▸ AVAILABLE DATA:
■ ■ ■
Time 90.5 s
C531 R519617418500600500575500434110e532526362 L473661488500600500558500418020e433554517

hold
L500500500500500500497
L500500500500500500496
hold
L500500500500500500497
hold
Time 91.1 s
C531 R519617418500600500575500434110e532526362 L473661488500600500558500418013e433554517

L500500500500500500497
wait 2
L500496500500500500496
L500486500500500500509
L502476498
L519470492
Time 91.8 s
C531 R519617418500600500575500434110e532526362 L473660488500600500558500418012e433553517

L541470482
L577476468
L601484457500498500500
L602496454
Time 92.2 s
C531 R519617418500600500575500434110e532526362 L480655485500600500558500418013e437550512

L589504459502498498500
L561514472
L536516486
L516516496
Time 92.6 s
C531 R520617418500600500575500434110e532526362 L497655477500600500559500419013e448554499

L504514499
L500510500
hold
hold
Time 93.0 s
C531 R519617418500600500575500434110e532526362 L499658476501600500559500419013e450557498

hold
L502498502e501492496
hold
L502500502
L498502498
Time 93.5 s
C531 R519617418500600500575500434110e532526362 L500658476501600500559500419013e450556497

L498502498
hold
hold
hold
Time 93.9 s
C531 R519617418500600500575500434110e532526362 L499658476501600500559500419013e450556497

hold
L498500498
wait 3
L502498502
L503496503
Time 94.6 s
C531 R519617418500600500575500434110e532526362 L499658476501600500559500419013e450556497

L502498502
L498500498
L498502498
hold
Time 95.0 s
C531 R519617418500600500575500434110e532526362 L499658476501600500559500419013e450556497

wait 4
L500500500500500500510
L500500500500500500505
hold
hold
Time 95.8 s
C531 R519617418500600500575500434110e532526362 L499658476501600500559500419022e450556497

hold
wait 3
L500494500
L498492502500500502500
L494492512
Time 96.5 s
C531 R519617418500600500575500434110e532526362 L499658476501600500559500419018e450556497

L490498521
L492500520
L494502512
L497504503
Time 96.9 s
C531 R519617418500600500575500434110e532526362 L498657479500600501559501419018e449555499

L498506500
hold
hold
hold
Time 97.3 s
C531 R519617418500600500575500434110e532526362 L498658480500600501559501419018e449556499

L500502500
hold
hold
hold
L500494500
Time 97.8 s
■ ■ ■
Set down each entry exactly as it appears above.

Time 90.5 s
C531 R519617418500600500575500434110e532526362 L473661488500600500558500418020e433554517

hold
L500500500500500500497
L500500500500500500496
hold
L500500500500500500497
hold
Time 91.1 s
C531 R519617418500600500575500434110e532526362 L473661488500600500558500418013e433554517

L500500500500500500497
wait 2
L500496500500500500496
L500486500500500500509
L502476498
L519470492
Time 91.8 s
C531 R519617418500600500575500434110e532526362 L473660488500600500558500418012e433553517

L541470482
L577476468
L601484457500498500500
L602496454
Time 92.2 s
C531 R519617418500600500575500434110e532526362 L480655485500600500558500418013e437550512

L589504459502498498500
L561514472
L536516486
L516516496
Time 92.6 s
C531 R520617418500600500575500434110e532526362 L497655477500600500559500419013e448554499

L504514499
L500510500
hold
hold
Time 93.0 s
C531 R519617418500600500575500434110e532526362 L499658476501600500559500419013e450557498

hold
L502498502e501492496
hold
L502500502
L498502498
Time 93.5 s
C531 R519617418500600500575500434110e532526362 L500658476501600500559500419013e450556497

L498502498
hold
hold
hold
Time 93.9 s
C531 R519617418500600500575500434110e532526362 L499658476501600500559500419013e450556497

hold
L498500498
wait 3
L502498502
L503496503
Time 94.6 s
C531 R519617418500600500575500434110e532526362 L499658476501600500559500419013e450556497

L502498502
L498500498
L498502498
hold
Time 95.0 s
C531 R519617418500600500575500434110e532526362 L499658476501600500559500419013e450556497

wait 4
L500500500500500500510
L500500500500500500505
hold
hold
Time 95.8 s
C531 R519617418500600500575500434110e532526362 L499658476501600500559500419022e450556497

hold
wait 3
L500494500
L498492502500500502500
L494492512
Time 96.5 s
C531 R519617418500600500575500434110e532526362 L499658476501600500559500419018e450556497

L490498521
L492500520
L494502512
L497504503
Time 96.9 s
C531 R519617418500600500575500434110e532526362 L498657479500600501559501419018e449555499

L498506500
hold
hold
hold
Time 97.3 s
C531 R519617418500600500575500434110e532526362 L498658480500600501559501419018e449556499

L500502500
hold
hold
hold
L500494500
Time 97.8 s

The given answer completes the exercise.